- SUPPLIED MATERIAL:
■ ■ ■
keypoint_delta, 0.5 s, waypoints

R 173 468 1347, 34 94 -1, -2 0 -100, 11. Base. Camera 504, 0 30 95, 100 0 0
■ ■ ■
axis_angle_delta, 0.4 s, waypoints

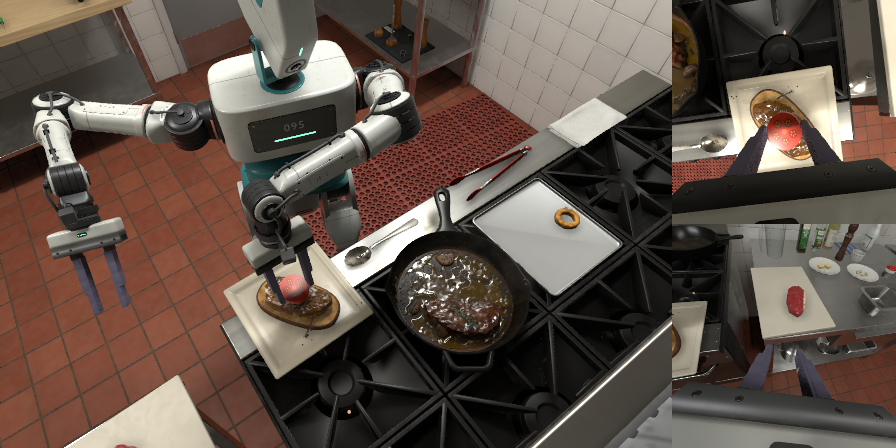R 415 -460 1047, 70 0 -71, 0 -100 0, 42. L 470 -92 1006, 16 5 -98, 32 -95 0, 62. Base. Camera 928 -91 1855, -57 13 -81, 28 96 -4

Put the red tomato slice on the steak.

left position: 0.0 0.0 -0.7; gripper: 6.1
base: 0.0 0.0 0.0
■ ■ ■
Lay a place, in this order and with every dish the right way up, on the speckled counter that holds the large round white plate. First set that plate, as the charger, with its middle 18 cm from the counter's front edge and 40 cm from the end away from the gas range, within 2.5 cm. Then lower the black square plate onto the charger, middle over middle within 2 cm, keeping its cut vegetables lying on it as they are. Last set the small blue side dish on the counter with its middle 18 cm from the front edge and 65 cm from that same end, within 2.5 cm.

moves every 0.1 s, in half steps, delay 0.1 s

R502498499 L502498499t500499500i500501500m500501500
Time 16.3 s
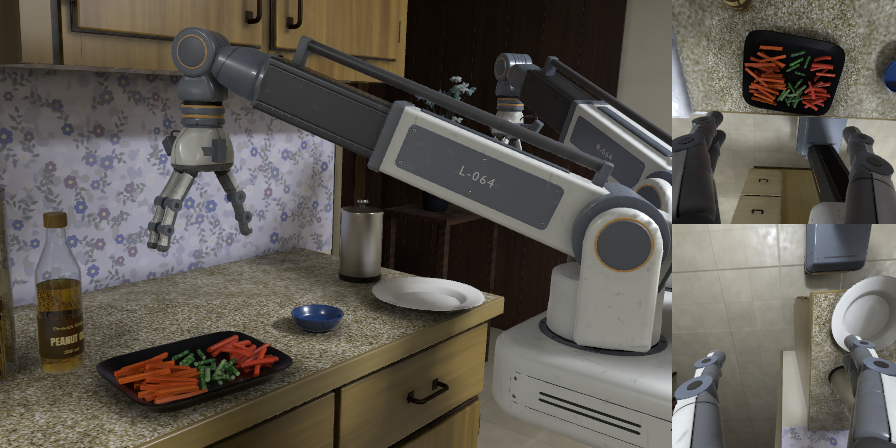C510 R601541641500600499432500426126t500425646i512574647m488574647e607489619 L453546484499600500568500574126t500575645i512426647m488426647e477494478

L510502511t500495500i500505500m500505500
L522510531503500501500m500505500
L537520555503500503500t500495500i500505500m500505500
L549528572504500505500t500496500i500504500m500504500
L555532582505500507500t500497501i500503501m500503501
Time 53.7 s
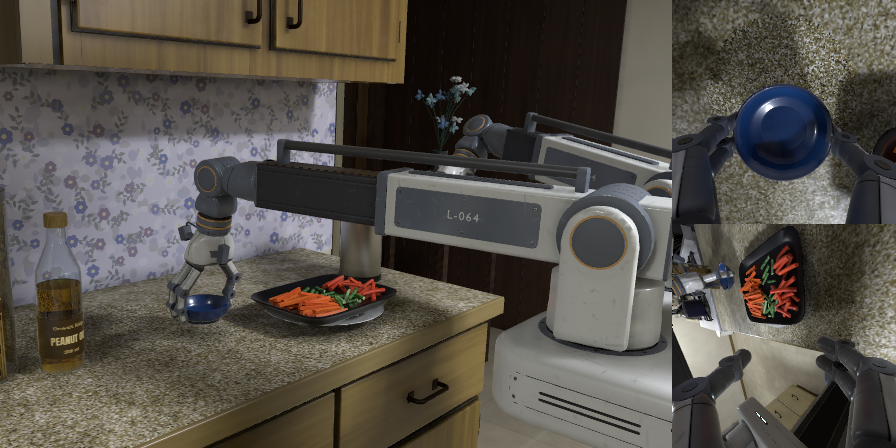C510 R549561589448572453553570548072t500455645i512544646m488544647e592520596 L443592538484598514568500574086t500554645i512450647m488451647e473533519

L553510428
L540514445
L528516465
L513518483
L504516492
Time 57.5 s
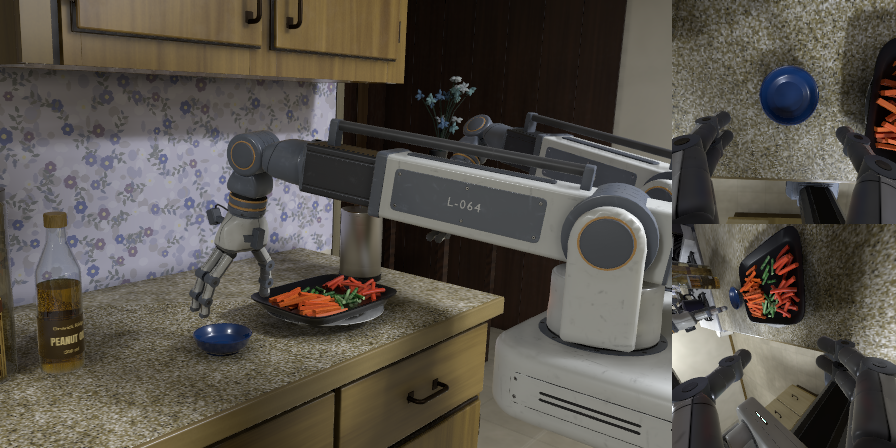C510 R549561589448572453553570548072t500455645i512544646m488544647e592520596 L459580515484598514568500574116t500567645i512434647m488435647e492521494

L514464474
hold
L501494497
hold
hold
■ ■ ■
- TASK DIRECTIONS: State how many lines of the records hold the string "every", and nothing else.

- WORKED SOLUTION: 2